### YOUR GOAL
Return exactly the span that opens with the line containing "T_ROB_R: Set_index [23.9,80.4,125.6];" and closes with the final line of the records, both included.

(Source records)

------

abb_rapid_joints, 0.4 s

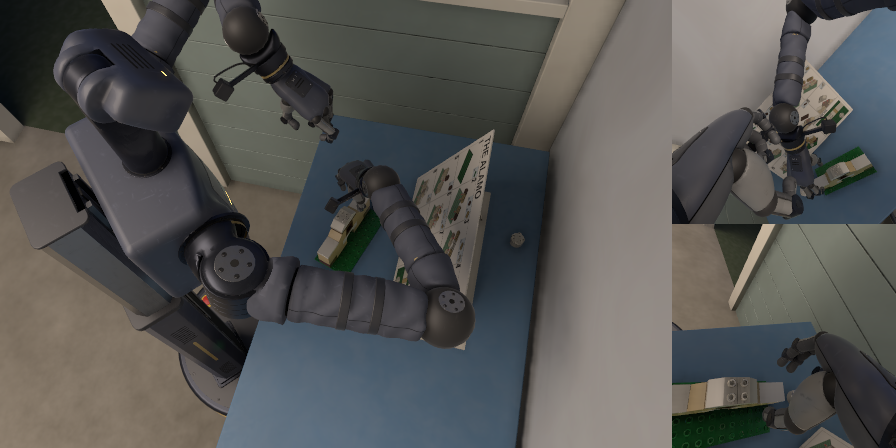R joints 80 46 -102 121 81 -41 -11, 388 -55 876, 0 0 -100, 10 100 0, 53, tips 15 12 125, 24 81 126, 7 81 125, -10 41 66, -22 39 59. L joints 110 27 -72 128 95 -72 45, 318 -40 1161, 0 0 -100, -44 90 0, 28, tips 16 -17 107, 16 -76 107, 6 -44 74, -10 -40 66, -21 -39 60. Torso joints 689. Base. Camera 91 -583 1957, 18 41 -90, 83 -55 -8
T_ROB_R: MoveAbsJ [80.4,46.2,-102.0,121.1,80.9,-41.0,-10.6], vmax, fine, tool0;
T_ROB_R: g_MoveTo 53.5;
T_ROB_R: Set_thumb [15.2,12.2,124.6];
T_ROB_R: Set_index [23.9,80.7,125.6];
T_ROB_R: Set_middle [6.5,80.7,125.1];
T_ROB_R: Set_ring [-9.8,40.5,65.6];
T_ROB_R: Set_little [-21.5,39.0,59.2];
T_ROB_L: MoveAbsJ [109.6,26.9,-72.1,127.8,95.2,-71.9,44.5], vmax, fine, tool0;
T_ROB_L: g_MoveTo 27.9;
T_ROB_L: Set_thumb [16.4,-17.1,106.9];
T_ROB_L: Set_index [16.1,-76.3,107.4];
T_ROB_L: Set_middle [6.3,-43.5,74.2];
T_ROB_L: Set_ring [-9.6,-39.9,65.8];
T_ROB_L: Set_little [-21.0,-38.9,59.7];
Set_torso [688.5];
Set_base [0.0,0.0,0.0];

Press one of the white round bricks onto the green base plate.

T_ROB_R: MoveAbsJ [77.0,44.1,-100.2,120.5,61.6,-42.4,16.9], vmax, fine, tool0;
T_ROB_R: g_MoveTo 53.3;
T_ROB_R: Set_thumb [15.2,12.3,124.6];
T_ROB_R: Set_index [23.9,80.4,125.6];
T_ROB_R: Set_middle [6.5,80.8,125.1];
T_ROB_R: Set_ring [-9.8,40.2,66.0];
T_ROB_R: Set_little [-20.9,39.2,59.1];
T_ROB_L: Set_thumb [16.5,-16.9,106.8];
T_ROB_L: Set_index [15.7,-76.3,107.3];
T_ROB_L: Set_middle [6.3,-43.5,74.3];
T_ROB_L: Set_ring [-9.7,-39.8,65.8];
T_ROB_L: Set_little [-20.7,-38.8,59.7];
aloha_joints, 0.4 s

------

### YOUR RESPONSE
T_ROB_R: Set_index [23.9,80.4,125.6];
T_ROB_R: Set_middle [6.5,80.8,125.1];
T_ROB_R: Set_ring [-9.8,40.2,66.0];
T_ROB_R: Set_little [-20.9,39.2,59.1];
T_ROB_L: Set_thumb [16.5,-16.9,106.8];
T_ROB_L: Set_index [15.7,-76.3,107.3];
T_ROB_L: Set_middle [6.3,-43.5,74.3];
T_ROB_L: Set_ring [-9.7,-39.8,65.8];
T_ROB_L: Set_little [-20.7,-38.8,59.7];
aloha_joints, 0.4 s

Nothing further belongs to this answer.